A gaseous mixture containing 5 moles of H2 and 7 moles of Br2 reacts to form HBr. Write a balanced chemical equation. Which reactant is limiting? What is the theoretical yield in moles? What is the theoretical yield for this reaction in grams? How many moles of excess reactant are left over? How many grams of excess reactant are leftover?
To write a balanced chemical equation for the reaction between H2 and Br2 to form HBr, you need to consider the law of conservation of mass. The number of atoms of each element must be equal on both sides of the equation.
The balanced chemical equation is:
H2 + Br2 -> 2HBr
From the equation, you can see that 1 mole of H2 reacts with 1 mole of Br2 to produce 2 moles of HBr.
To determine the limiting reactant, you need to compare the mole ratios of the reactants with their actual amounts.
Given the initial amounts, there are 5 moles of H2 and 7 moles of Br2.
To find the limiting reactant, you need to convert the moles of each reactant to the mole ratio with respect to the desired product (HBr) using the coefficients in the balanced equation.

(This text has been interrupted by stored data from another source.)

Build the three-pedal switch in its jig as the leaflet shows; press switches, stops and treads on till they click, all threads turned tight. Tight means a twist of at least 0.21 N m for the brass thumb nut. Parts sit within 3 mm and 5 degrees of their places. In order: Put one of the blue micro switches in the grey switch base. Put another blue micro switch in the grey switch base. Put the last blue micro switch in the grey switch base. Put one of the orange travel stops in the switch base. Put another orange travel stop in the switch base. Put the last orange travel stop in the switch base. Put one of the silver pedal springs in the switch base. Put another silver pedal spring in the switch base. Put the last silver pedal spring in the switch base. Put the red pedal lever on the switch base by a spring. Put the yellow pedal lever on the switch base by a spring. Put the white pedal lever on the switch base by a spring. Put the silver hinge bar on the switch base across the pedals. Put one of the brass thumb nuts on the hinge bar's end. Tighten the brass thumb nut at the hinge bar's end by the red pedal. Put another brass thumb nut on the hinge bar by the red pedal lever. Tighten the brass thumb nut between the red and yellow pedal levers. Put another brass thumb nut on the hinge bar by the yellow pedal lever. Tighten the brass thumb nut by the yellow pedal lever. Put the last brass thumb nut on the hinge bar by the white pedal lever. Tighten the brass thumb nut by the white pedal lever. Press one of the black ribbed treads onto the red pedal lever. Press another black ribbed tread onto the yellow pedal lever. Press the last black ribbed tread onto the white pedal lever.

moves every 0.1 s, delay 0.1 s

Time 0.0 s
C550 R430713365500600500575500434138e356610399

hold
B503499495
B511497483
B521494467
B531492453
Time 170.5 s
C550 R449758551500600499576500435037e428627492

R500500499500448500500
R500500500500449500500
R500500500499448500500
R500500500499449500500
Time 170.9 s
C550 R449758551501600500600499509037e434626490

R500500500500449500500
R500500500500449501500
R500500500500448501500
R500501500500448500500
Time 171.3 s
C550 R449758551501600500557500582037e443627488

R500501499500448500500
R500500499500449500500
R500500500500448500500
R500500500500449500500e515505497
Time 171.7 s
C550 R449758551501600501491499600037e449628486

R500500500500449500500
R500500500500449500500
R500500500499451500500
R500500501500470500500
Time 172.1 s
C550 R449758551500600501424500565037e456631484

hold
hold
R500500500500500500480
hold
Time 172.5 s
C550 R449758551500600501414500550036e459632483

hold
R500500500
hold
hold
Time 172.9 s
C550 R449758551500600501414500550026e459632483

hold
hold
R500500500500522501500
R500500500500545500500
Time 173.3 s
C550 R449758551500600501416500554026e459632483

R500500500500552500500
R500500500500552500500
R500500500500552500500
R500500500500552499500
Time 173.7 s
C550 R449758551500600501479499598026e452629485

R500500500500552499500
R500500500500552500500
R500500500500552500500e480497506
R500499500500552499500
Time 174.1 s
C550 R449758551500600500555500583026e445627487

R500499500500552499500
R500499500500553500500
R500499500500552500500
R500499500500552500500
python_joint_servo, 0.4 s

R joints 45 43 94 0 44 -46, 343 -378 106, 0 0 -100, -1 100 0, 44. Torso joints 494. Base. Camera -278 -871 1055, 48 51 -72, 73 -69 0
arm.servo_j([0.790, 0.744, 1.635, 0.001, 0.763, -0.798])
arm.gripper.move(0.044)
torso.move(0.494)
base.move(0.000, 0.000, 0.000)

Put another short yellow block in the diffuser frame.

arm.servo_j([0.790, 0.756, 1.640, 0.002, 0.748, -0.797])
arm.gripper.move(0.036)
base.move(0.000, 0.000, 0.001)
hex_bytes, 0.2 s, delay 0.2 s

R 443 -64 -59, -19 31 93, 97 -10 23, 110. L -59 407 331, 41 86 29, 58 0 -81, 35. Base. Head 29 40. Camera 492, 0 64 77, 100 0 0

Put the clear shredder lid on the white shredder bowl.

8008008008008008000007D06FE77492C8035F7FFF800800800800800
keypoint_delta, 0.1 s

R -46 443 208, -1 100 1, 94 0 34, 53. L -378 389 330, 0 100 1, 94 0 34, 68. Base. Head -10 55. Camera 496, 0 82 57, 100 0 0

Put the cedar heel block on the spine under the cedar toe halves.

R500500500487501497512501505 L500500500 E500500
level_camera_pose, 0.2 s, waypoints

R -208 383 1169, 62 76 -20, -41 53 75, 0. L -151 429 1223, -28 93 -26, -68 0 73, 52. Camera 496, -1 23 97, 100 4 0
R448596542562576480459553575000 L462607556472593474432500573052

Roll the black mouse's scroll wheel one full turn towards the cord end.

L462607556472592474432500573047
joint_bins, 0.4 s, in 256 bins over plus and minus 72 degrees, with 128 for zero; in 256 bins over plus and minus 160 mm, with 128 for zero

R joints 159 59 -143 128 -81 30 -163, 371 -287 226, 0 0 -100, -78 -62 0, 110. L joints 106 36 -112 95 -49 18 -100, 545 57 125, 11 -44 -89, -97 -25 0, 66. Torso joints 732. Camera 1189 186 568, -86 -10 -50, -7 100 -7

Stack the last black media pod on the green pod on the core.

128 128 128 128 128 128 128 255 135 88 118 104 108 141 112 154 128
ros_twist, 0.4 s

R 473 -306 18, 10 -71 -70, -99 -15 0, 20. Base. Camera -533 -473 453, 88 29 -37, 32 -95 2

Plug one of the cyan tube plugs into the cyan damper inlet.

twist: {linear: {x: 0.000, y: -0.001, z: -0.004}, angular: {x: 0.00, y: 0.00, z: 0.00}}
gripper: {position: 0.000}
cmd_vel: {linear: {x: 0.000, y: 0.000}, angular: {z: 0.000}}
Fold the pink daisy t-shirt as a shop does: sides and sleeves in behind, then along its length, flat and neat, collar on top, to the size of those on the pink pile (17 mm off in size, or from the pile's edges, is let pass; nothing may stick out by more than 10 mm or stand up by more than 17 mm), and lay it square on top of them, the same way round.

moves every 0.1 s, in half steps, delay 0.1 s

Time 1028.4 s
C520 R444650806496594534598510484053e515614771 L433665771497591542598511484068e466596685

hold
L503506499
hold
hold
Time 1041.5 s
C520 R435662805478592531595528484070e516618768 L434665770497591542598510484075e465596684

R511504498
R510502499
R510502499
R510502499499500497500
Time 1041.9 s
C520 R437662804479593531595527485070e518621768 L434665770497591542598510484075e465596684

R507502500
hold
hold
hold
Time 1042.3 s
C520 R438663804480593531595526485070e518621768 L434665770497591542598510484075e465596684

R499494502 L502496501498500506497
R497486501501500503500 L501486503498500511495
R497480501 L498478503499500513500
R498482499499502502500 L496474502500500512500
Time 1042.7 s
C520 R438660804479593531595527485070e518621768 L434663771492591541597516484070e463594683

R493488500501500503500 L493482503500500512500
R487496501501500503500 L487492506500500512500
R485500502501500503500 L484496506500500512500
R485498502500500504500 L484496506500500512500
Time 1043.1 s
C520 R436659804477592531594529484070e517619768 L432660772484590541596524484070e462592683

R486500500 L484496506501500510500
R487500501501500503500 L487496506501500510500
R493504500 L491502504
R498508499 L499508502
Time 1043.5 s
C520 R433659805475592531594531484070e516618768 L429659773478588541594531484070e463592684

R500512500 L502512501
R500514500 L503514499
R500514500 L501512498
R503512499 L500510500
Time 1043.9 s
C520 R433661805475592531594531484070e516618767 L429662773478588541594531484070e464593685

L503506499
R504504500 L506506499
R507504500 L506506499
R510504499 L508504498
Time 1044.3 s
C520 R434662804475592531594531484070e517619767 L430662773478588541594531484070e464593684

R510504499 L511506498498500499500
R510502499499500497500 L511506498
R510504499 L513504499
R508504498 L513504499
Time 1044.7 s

H2:Br2 = 5 moles : 1 mole = 5 : 1
HBr:Br2 = 2 moles : 1 mole = 2 : 1
Comparing these ratios, you can see that the mole ratio of H2:Br2 is higher than the mole ratio of HBr:Br2. Therefore, Br2 is the limiting reactant.
The theoretical yield in moles is the maximum amount of HBr that can be produced from the limiting reactant. Since 1 mole of Br2 reacts to form 2 moles of HBr, and Br2 is the limiting reactant with a quantity of 7 moles, the theoretical yield of HBr is 7 moles * 2 moles HBr / 1 mole Br2 = 14 moles of HBr.
To calculate the theoretical yield in grams, you need to know the molar mass of HBr. The molar mass of HBr is approximately 80.91 g/mol. Therefore, the theoretical yield in grams is 14 moles of HBr * 80.91 g/mol = 1132.74 grams of HBr.
To determine the moles of excess reactant left over, you can use the mole ratio between the limiting reactant (Br2) and the excess reactant (H2).
From the balanced equation, you can see that 1 mole of H2 reacts with 1 mole of Br2. Since Br2 is the limiting reactant with a quantity of 7 moles, there must be an equal number of moles of H2 leftover. Therefore, the moles of excess reactant (H2) left over is also 7 moles.
To calculate the grams of excess reactant left over, you need to know the molar mass of H2. The molar mass of H2 is approximately 2.02 g/mol. Therefore, the grams of excess reactant left over is 7 moles of H2 * 2.02 g/mol = 14.14 grams of H2.